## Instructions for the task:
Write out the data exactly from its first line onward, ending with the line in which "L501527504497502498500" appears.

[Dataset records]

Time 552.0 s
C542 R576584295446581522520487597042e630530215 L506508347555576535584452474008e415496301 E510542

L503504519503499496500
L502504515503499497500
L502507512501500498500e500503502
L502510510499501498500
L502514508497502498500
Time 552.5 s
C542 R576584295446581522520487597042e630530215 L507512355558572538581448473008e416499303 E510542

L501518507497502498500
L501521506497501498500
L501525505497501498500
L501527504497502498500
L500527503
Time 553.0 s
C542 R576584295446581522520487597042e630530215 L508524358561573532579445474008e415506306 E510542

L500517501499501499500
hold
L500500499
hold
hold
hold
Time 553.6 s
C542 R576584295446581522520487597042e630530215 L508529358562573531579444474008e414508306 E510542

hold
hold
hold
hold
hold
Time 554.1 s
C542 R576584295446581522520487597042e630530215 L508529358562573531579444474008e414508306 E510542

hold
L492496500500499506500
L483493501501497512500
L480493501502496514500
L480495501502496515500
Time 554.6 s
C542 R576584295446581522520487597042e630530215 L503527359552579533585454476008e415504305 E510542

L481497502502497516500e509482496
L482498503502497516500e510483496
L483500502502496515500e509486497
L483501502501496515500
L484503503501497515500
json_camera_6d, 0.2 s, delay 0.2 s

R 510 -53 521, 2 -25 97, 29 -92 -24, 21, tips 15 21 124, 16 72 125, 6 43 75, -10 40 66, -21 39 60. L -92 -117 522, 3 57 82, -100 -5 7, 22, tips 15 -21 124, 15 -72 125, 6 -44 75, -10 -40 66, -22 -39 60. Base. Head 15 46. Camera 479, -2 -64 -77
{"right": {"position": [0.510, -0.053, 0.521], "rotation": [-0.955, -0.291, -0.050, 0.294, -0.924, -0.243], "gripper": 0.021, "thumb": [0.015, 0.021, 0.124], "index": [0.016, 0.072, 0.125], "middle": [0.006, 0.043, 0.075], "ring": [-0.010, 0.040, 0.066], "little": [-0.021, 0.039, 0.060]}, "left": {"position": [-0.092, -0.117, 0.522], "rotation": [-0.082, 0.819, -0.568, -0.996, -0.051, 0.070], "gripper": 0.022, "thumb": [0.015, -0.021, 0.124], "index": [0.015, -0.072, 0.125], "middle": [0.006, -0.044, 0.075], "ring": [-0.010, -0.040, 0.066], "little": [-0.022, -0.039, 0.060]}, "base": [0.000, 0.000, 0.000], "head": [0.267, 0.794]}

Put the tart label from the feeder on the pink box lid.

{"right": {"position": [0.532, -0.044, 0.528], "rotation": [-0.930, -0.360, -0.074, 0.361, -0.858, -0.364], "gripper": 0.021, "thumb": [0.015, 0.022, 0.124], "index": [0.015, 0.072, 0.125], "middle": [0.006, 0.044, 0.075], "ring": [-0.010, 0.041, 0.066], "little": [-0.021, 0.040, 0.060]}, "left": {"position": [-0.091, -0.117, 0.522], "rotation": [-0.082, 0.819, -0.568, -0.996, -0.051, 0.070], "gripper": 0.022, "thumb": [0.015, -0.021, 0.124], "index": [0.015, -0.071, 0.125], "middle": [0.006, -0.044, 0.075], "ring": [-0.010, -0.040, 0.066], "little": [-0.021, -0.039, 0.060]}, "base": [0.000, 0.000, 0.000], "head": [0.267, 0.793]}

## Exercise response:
Time 552.0 s
C542 R576584295446581522520487597042e630530215 L506508347555576535584452474008e415496301 E510542

L503504519503499496500
L502504515503499497500
L502507512501500498500e500503502
L502510510499501498500
L502514508497502498500
Time 552.5 s
C542 R576584295446581522520487597042e630530215 L507512355558572538581448473008e416499303 E510542

L501518507497502498500
L501521506497501498500
L501525505497501498500
L501527504497502498500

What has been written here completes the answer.